Overview
Snowflake provides native data pipeline components: Stages for file access, Snowpipe for auto-ingestion, Streams for change data capture, and Tasks for scheduled SQL. Together they create fully automated ELT pipelines without external orchestration.
Why This Matters
- -Auto-ingestion — Snowpipe loads data within minutes of file arrival
- -CDC — Streams capture inserts, updates, deletes automatically
- -Scheduling — Tasks run SQL on cron schedules or stream triggers
- -No external tools — entire pipeline runs inside Snowflake
How It Works
Step 1: Create External Stage
-- Point to cloud storage
CREATE OR REPLACE STAGE raw_data_stage
URL = 's3://my-bucket/raw/'
STORAGE_INTEGRATION = my_s3_integration
FILE_FORMAT = (
TYPE = 'JSON'
STRIP_OUTER_ARRAY = TRUE
DATE_FORMAT = 'YYYY-MM-DD'
);
-- List files in stage
LIST @raw_data_stage;
-- Preview data
SELECT $1 FROM @raw_data_stage/events/ LIMIT 10;Step 2: Set Up Snowpipe for Auto-Ingestion
-- Create target table
CREATE OR REPLACE TABLE raw.events (
raw_data VARIANT,
filename STRING DEFAULT METADATA$FILENAME,
loaded_at TIMESTAMP DEFAULT CURRENT_TIMESTAMP()
);
-- Create pipe for auto-loading
CREATE OR REPLACE PIPE raw_events_pipe
AUTO_INGEST = TRUE
AS
COPY INTO raw.events (raw_data)
FROM @raw_data_stage/events/
FILE_FORMAT = (TYPE = 'JSON');
-- Get the SQS/SNS notification channel
SHOW PIPES LIKE 'raw_events_pipe';
-- Configure the notification_channel in your S3 bucket event settings
Step 3: Create Stream for CDC
-- Track changes on the raw table
CREATE OR REPLACE STREAM raw_events_stream
ON TABLE raw.events
APPEND_ONLY = TRUE; -- Only track inserts (common for event data)
-- Check for new data
SELECT SYSTEM$STREAM_HAS_DATA('raw_events_stream');Step 4: Create Tasks for Transformations
-- Transform when new data arrives (stream-triggered)

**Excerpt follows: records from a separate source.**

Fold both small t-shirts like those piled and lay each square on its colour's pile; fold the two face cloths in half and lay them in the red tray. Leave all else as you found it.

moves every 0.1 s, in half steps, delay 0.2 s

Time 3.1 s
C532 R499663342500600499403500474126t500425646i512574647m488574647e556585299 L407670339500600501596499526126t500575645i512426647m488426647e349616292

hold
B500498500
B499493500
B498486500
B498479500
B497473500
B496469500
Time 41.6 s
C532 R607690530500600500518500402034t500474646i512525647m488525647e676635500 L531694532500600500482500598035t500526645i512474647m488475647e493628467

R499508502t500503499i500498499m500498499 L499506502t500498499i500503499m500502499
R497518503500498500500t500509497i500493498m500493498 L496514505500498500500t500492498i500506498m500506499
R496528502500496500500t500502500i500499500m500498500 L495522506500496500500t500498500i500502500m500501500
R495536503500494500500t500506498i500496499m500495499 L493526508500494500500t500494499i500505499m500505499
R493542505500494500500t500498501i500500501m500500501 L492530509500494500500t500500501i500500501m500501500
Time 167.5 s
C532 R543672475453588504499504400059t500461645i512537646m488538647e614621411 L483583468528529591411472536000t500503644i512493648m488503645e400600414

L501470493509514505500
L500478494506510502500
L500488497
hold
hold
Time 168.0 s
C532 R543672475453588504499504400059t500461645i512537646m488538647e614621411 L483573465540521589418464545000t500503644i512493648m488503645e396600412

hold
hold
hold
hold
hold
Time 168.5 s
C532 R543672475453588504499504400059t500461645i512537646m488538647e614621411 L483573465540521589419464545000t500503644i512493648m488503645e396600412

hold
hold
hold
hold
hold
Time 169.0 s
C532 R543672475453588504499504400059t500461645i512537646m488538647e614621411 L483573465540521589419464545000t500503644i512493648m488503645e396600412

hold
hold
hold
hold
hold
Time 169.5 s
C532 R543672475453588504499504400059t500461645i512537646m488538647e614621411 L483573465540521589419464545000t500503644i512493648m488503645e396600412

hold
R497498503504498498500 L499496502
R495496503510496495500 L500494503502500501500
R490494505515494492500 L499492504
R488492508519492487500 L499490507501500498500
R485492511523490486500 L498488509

CREATE OR REPLACE TASK transform_events
WAREHOUSE = etl_wh
SCHEDULE = '5 MINUTE'
WHEN SYSTEM$STREAM_HAS_DATA('raw_events_stream')
AS
INSERT INTO staging.events
SELECT
raw_data:event_id::STRING AS event_id,
raw_data:event_type::STRING AS event_type,
raw_data:user_id::STRING AS user_id,
raw_data:timestamp::TIMESTAMP AS event_timestamp,
raw_data AS raw_payload
FROM raw_events_stream;
-- Chain tasks for multi-step pipelines
CREATE OR REPLACE TASK build_daily_metrics
WAREHOUSE = etl_wh
AFTER transform_events
AS
MERGE INTO analytics.daily_metrics AS target
USING (
SELECT
DATE(event_timestamp) AS metric_date,
COUNT(*) AS event_count,
COUNT(DISTINCT user_id) AS unique_users
FROM staging.events
WHERE event_timestamp >= DATEADD(DAY, -1, CURRENT_DATE())
GROUP BY DATE(event_timestamp)
) AS source
ON target.metric_date = source.metric_date
WHEN MATCHED THEN UPDATE SET
event_count = source.event_count,
unique_users = source.unique_users
WHEN NOT MATCHED THEN INSERT VALUES (
source.metric_date, source.event_count, source.unique_users
);
-- Resume tasks (they start suspended)
ALTER TASK build_daily_metrics RESUME;
ALTER TASK transform_events RESUME;Best Practices
- -Resume child tasks BEFORE parent tasks (bottom-up)
- -Use APPEND_ONLY streams for event/log data (better performance)
- -Set appropriate SCHEDULE intervals (don't poll too frequently)
- -Monitor pipe status with PIPE_USAGE_HISTORY
- -Use MERGE for idempotent transforms (safe to re-run)
Common Mistakes
- -Forgetting to RESUME tasks after creation (they start suspended)
- -Resuming parent before child tasks (child never runs)
- -Not configuring S3 event notifications for Snowpipe
- -Using INSERT without MERGE (duplicate data on re-runs)
- -No error handling in task SQL (silent failures)